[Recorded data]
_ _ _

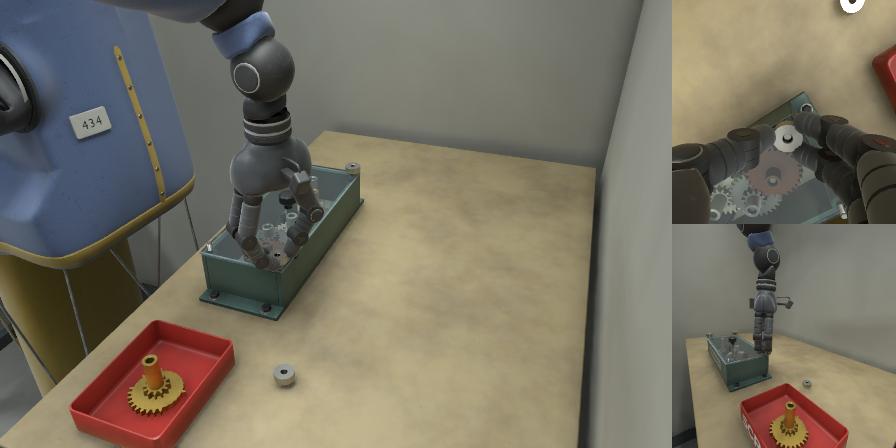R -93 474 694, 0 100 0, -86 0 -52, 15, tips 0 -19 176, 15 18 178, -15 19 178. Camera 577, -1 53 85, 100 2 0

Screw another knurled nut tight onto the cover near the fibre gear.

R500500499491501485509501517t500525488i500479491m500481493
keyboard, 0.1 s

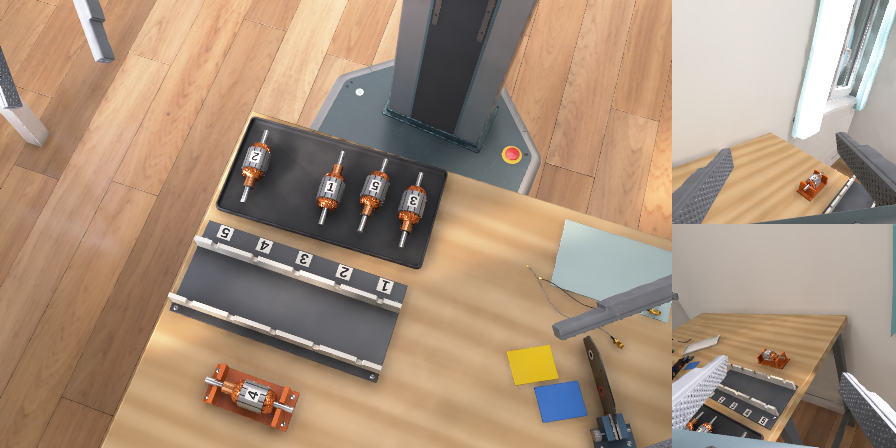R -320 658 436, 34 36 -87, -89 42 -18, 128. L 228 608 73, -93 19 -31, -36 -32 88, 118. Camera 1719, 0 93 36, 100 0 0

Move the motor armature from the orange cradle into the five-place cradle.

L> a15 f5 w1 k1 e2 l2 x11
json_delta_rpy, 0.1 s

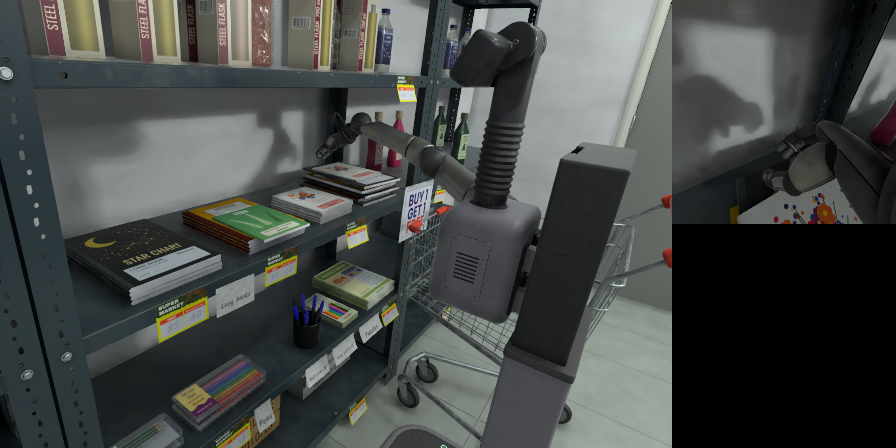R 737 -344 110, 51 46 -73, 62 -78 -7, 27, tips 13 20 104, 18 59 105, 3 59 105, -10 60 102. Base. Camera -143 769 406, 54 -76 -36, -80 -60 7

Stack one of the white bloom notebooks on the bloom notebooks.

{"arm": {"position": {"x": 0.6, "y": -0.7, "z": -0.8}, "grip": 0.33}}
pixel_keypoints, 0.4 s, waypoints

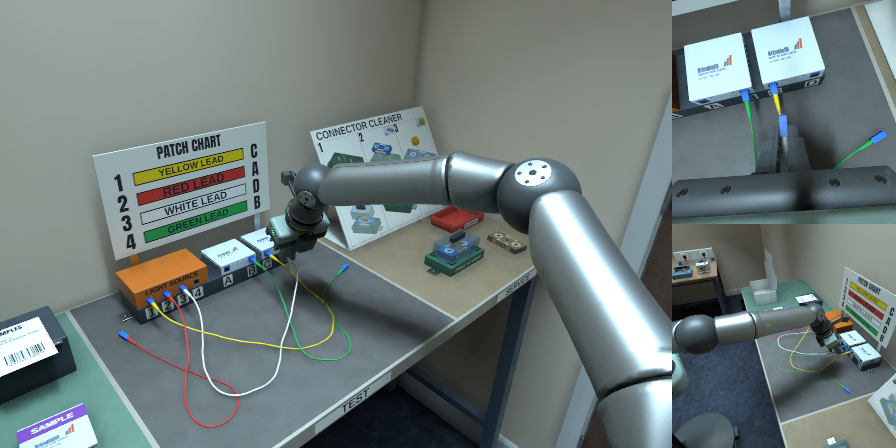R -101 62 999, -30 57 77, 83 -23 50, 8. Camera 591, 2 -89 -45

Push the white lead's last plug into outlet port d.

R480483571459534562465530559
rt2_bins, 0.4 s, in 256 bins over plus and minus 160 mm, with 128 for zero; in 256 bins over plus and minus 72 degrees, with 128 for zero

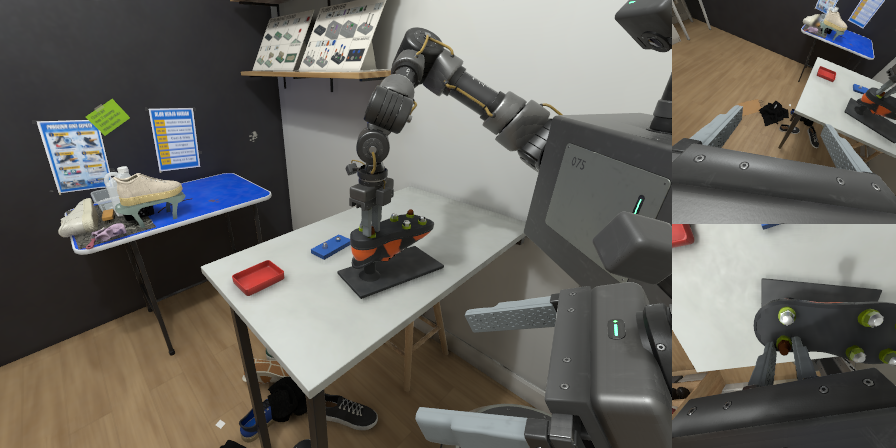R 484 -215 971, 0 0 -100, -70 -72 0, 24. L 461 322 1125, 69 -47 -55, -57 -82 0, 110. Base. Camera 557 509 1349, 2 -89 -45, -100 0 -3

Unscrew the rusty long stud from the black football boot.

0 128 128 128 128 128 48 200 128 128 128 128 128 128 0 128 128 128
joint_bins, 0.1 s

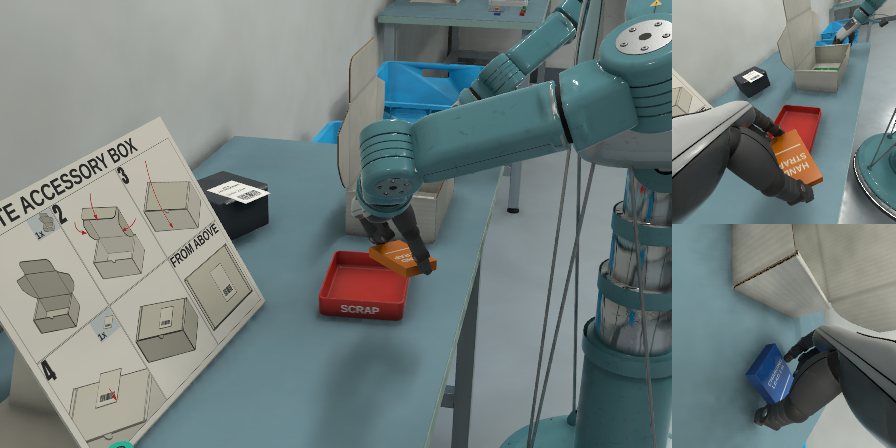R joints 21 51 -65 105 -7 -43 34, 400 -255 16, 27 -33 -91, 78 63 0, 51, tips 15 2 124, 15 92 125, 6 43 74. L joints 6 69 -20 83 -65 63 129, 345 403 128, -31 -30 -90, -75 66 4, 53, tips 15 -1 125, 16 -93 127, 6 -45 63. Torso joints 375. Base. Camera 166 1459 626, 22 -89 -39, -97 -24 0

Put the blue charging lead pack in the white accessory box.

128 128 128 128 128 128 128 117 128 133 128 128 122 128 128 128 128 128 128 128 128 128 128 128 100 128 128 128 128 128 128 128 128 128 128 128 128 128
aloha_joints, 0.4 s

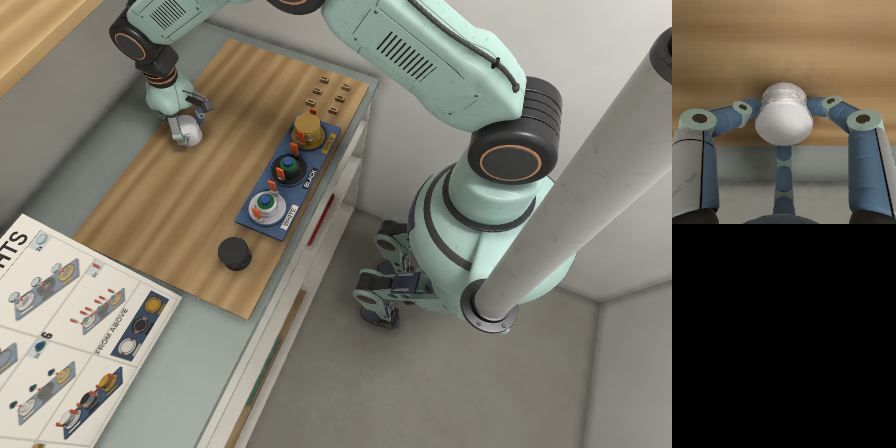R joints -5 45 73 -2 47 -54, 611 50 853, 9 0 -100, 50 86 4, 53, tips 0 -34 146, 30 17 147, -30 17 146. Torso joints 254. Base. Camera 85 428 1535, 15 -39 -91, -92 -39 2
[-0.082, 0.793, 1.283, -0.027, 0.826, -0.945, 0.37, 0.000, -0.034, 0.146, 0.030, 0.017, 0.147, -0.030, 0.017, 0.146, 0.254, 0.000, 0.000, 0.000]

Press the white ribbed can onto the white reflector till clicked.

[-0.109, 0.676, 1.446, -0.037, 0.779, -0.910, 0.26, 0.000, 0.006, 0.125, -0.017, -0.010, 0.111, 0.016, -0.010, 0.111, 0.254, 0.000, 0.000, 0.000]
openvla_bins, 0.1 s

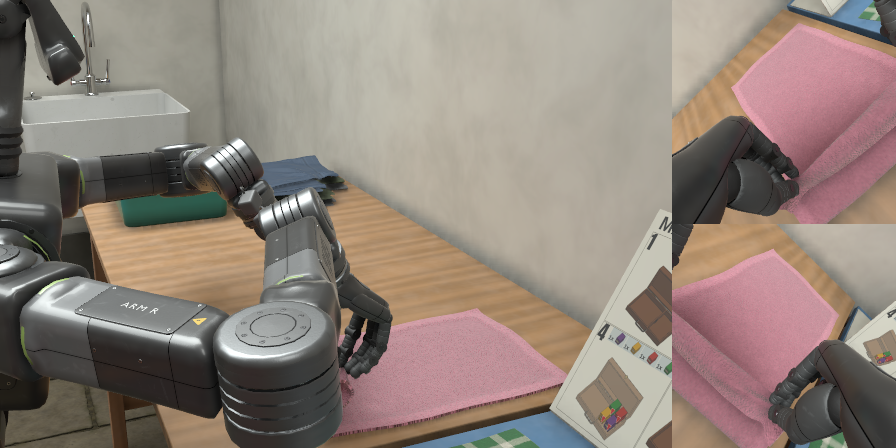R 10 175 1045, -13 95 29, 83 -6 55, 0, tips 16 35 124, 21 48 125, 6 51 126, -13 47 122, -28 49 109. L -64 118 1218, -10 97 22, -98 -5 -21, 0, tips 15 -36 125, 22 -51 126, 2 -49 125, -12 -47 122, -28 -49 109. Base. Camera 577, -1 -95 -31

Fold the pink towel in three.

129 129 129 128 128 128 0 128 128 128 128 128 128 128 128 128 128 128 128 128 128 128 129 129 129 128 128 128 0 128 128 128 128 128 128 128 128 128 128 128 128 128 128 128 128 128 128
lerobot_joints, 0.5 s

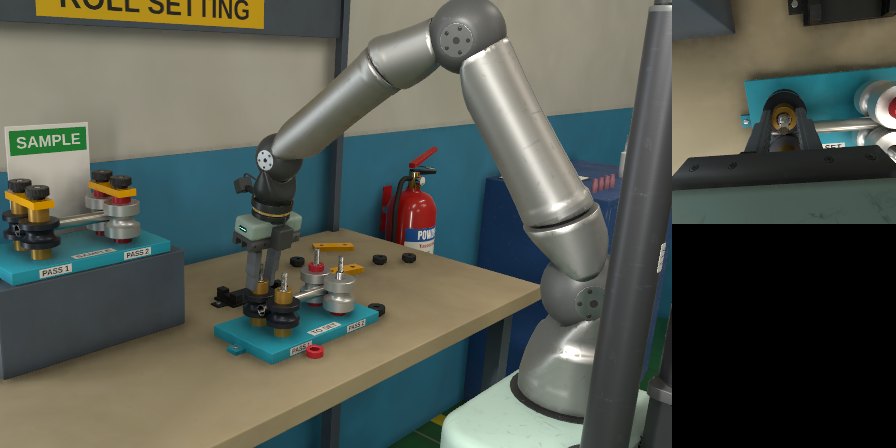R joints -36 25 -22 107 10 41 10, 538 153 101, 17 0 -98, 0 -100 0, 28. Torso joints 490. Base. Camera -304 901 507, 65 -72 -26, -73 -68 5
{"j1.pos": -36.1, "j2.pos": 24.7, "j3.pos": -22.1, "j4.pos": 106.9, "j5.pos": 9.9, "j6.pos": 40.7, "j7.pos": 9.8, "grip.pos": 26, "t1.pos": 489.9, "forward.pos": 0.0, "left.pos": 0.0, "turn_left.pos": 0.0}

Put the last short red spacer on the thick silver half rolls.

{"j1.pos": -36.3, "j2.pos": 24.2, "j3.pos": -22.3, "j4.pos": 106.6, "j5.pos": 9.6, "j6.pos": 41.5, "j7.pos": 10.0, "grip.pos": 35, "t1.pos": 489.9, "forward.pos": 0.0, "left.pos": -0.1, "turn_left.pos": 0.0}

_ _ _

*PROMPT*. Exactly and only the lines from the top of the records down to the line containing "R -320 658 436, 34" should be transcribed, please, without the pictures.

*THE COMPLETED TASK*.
R -93 474 694, 0 100 0, -86 0 -52, 15, tips 0 -19 176, 15 18 178, -15 19 178. Camera 577, -1 53 85, 100 2 0

Screw another knurled nut tight onto the cover near the fibre gear.

R500500499491501485509501517t500525488i500479491m500481493
keyboard, 0.1 s

R -320 658 436, 34 36 -87, -89 42 -18, 128. L 228 608 73, -93 19 -31, -36 -32 88, 118. Camera 1719, 0 93 36, 100 0 0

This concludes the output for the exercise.